Raewyn Connell
Chinua Achebe, The Education of a British-Protected Child , New York, Knopf, 1999.
This unpromising title conceals a fine collection of essays by the great Nigerian novelist,
on writing, language, colonialism, and more. Another notable collection is Sara
Paretsky, Writing in an Age of Silence , London, Verso, 2007. Yes, the US thriller writer.
This has terrific essays on intellectual work and freedom under the War on Terror.
Among the hundreds of writers’ accounts of their writing, I particularly like BASHO
Matsuo, The Narrow Road to the Deep North , Penguin, 1966. Basho is one of the most
respected Japanese poets and this is a lovely account of his 1689 trip on foot through
the countryside, writing haiku poems and thinking about eternity as he went.
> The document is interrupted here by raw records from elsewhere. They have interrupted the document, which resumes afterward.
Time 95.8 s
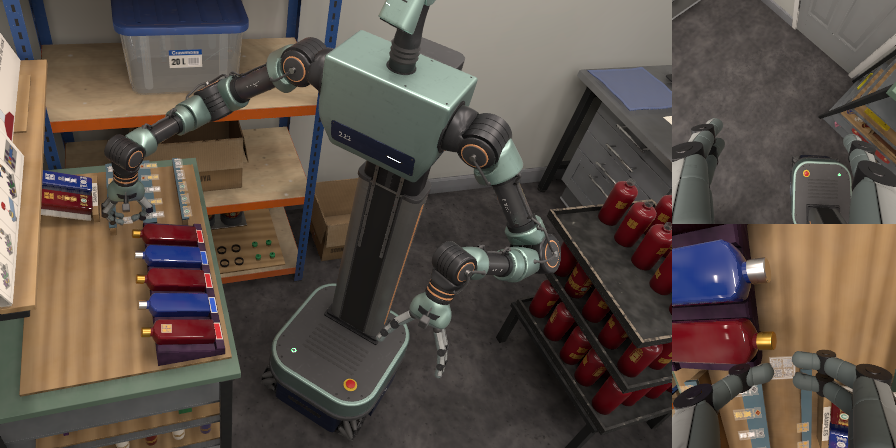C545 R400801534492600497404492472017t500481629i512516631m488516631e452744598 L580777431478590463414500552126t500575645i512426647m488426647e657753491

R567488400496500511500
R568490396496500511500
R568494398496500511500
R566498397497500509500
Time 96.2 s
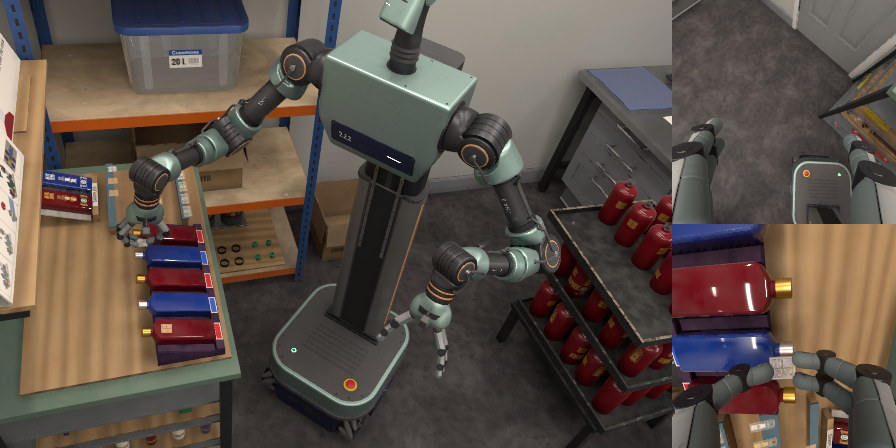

Portrait of Basho by Yosa Buson (Image:
Wikimedia Commons)
Since I'm a sociologist, I'll also recommend
"On intellectual craftsmanship", the famous
appendix to the US sociologist C. Wright Mills'
book The Sociological Imagination (1959). It
has excellent low-tech advice, still relevant,
about research planning, good for all
disciplines. Mills himself was a notably clear,
pungent writer.
And two fascinating texts that I don't
recommend as advice, but can stimulate
thought about writing. Gertrude Stein, How to
Write (1931). Representative passage:
"Grammar in relation to a tree and two
horses." (Gertrude, why only two?) More
positively, James Joyce, Ulysses (1922). All
this book is amazing stuff, with spectacular
writing and great comedy. Look especially at
the "Oxen of the Sun" episode, set in a
maternity hospital, where Joyce parodies the
whole history of English prose.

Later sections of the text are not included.